名為顏,以色侍人,又如同一朵夕顏花,依附在謝晉寰身邊。
她有花不完的錢,穿不完的昂貴衣裙。
但,那些衣服,無非是穿給謝晉寰看,脫給其他男人看的。
有誰真的關心過她,在意過她嗎……有嗎?
可她沒有回頭路了,她也沒有選擇的權利。她與白燼飛,注定是仇人,也注定是兩個世界的人。
舒顏深吸了口氣,指尖抹去眼尾一絲淚影。
剛要關門,突然一隻手死死扒住門邊,門縫間猝然出現一雙陰沉熟悉的眼睛!
“譚、譚秘書?!”舒顏心尖揪緊,忙將胃藥藏在背後。
“舒小姐,你還活著,真是萬幸!”
譚秘書猛地推開門衝進房間,將舒顏晃得撞在了牆上。
而後,又有兩個手下尾隨進入,三人無聲無息地從懷裡掏出槍,詭譎陰險的表情,就像諜戰片裡的特務一樣。
“白燼飛不在,他走了。”舒顏冷冷地開口。
“走了?!你沒殺了他?!”
譚秘書一臉錯愕,“那你們昨晚乾嘛了?開房?!”
舒顏頭又沉又痛,喘息扶額,“我不知道……我喝多了,然後發生什麼,我幾乎不記得了。”
“你還跟他喝酒?!你知不知道他是什麼人?!”
譚秘書氣得倆眼一黑,嚴詞厲色,“舒小姐,你這些年為謝總辦事一向都謹慎小心,幾乎從未出過差池。這次怎麼回事?根本不像你!”

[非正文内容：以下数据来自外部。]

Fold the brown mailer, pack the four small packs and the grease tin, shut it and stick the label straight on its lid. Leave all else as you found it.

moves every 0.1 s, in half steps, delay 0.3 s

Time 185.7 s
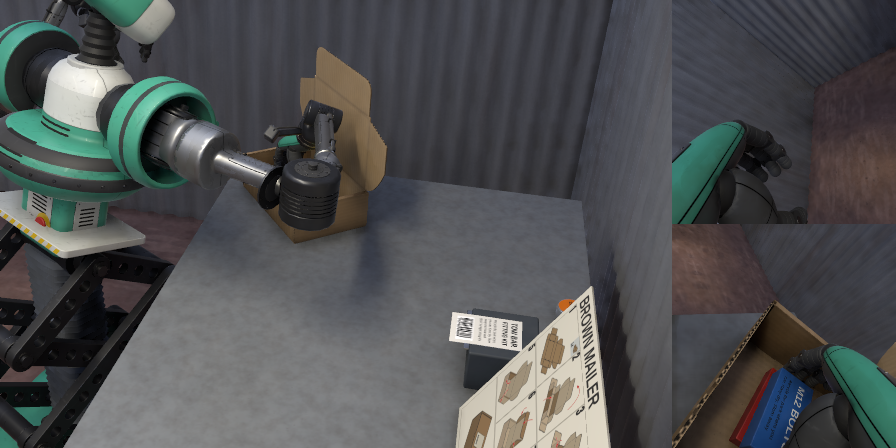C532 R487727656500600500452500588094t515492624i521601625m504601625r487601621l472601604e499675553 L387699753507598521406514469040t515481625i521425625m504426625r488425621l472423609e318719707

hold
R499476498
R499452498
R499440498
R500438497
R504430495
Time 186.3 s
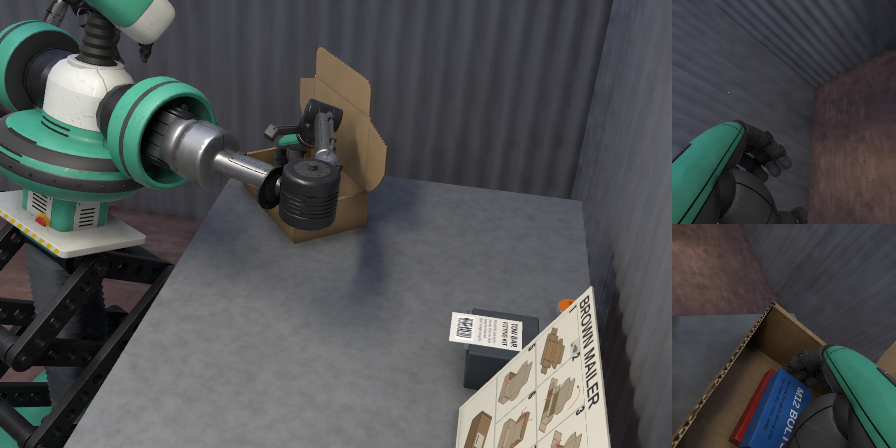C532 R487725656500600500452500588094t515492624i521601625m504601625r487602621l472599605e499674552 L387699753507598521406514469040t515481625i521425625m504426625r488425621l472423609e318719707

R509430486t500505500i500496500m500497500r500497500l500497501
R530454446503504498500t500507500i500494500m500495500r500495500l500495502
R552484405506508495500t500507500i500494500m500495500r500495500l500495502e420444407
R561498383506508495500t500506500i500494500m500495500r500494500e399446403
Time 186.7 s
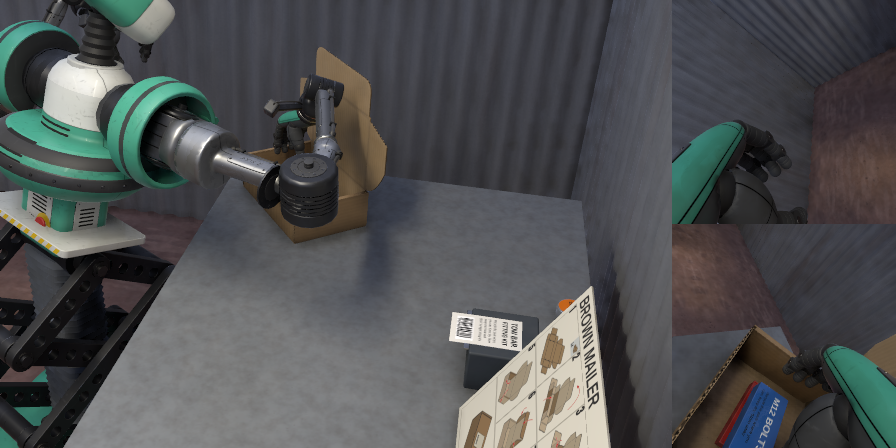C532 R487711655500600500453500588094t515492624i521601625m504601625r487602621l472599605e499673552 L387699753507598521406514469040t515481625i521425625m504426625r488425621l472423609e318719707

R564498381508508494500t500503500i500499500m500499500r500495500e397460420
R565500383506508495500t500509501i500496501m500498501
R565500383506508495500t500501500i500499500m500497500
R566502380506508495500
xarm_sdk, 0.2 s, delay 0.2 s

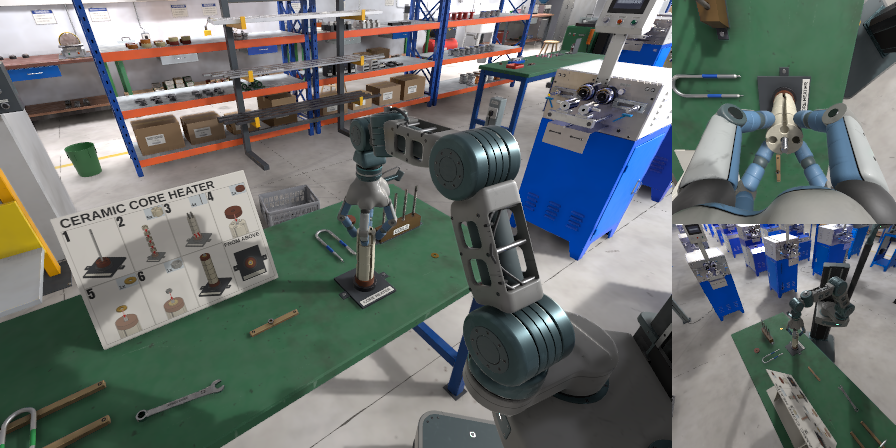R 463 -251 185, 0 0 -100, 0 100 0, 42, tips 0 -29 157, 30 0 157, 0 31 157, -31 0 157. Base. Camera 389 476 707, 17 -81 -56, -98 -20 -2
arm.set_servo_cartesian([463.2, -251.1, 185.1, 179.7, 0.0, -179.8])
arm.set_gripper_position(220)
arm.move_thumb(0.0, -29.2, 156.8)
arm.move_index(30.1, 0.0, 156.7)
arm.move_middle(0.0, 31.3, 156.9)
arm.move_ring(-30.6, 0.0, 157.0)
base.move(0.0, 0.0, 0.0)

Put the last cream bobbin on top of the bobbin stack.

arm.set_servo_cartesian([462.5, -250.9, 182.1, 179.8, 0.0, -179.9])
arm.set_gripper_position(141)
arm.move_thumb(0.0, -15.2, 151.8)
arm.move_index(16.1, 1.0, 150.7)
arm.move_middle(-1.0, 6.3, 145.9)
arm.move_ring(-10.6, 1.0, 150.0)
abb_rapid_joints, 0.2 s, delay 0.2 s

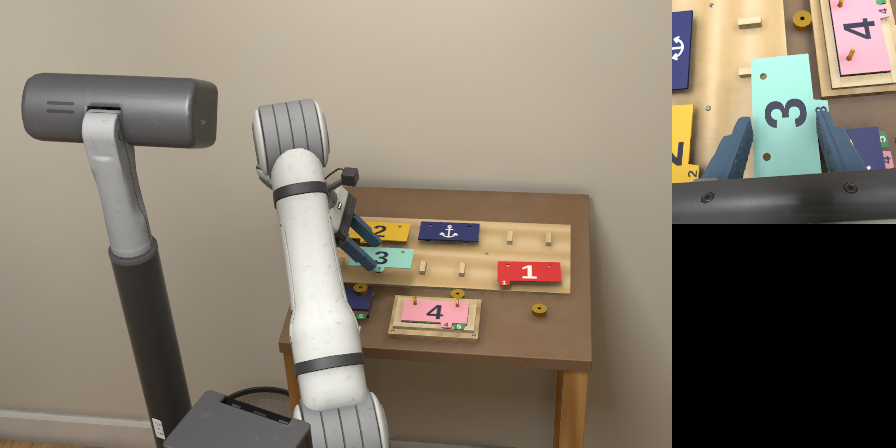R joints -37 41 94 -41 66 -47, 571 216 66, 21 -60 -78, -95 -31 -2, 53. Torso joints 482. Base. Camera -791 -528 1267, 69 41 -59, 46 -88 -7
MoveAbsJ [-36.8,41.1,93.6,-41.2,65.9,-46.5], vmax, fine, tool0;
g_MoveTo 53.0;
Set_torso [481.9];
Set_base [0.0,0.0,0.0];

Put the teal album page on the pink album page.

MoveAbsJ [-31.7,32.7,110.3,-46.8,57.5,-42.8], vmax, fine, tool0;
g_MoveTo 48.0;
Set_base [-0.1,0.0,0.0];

“你這話什麼意思,你在懷疑我?如果我和他之間有什麼……昨晚我就不會單槍匹馬過來找他,還戴著……”
舒顏撫向烏黑的發絲,心臟猝然一縮!
簪子……她的簪子!
她驚慌失措地跑回臥室,翻遍床鋪、沙發、抽屜,卻找不到她的銀簪子了!
譚秘書顯然不知道她怎麼了,隻顧著自說自話:“我不是懷疑你,隻是昨晚你和白燼飛雙雙消失的事,謝總已經知曉!
你以為我有能耐找到你嗎?是謝總查到的線索!”
舒顏眼前閃過謝晉寰嗜血如狼的眼神,心臟重重一沉。
“你沒能做掉白燼飛也就罷了,又和他整晚共處一室這怎麼說?昨晚你也說你喝斷片了,和他做沒做過,你怎麼能確定?!”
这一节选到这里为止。